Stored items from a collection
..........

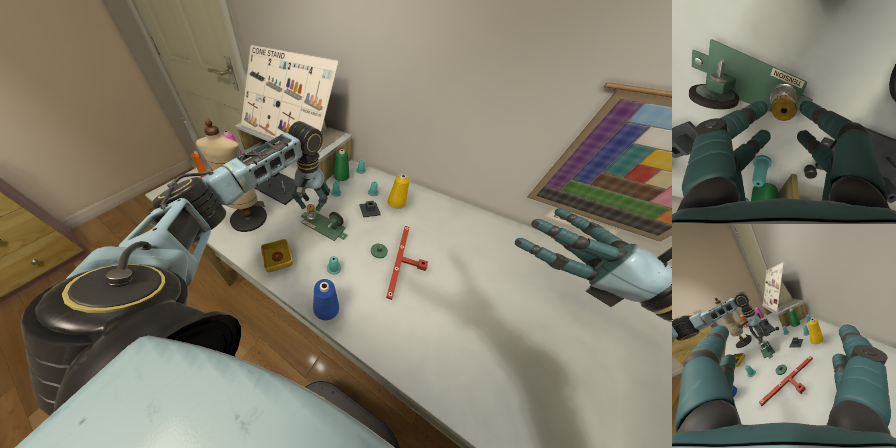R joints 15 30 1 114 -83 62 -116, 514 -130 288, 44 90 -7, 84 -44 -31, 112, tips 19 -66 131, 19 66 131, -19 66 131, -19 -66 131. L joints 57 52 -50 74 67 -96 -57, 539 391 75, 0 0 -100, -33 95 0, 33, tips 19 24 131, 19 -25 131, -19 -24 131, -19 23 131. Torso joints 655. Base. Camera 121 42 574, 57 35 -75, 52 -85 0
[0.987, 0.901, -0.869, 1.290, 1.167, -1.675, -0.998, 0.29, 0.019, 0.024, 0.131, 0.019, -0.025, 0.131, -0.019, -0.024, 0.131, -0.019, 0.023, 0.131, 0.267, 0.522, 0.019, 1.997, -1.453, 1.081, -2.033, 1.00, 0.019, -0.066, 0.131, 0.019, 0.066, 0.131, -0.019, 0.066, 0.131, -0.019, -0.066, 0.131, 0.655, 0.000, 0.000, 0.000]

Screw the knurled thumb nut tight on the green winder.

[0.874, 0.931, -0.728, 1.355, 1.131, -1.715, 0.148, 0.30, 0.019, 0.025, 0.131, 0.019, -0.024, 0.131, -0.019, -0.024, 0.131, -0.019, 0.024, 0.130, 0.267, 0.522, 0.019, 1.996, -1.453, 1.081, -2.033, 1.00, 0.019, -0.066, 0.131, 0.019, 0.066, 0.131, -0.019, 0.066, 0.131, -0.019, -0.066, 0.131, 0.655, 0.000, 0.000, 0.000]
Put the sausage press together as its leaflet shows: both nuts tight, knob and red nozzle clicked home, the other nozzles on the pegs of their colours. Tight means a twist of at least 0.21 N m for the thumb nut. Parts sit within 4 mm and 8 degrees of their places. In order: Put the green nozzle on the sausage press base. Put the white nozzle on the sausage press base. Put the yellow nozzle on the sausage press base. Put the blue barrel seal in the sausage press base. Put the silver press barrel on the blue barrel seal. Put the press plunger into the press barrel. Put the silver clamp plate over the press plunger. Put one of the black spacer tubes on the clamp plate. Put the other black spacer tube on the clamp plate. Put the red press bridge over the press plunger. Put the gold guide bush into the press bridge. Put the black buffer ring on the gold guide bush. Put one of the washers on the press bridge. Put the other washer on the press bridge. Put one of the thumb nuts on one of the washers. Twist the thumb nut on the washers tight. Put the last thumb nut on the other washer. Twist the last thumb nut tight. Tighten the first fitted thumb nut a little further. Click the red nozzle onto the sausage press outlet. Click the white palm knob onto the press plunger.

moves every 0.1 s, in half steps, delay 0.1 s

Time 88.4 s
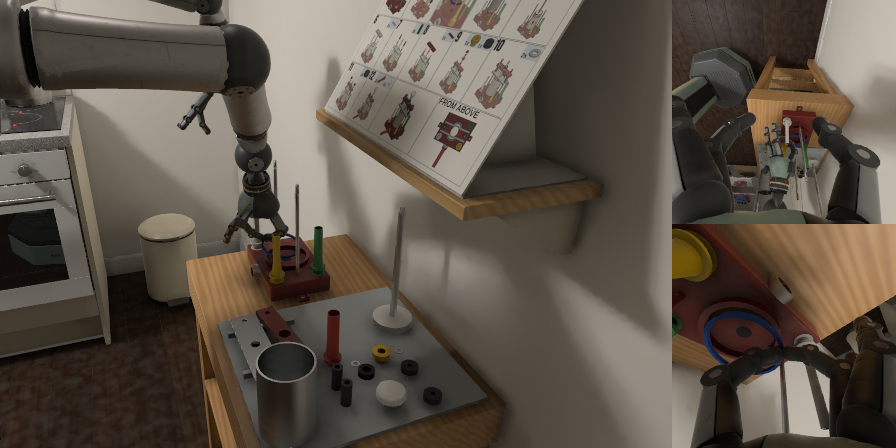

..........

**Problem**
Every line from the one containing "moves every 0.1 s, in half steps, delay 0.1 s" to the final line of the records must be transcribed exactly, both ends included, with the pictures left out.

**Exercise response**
moves every 0.1 s, in half steps, delay 0.1 s

Time 88.4 s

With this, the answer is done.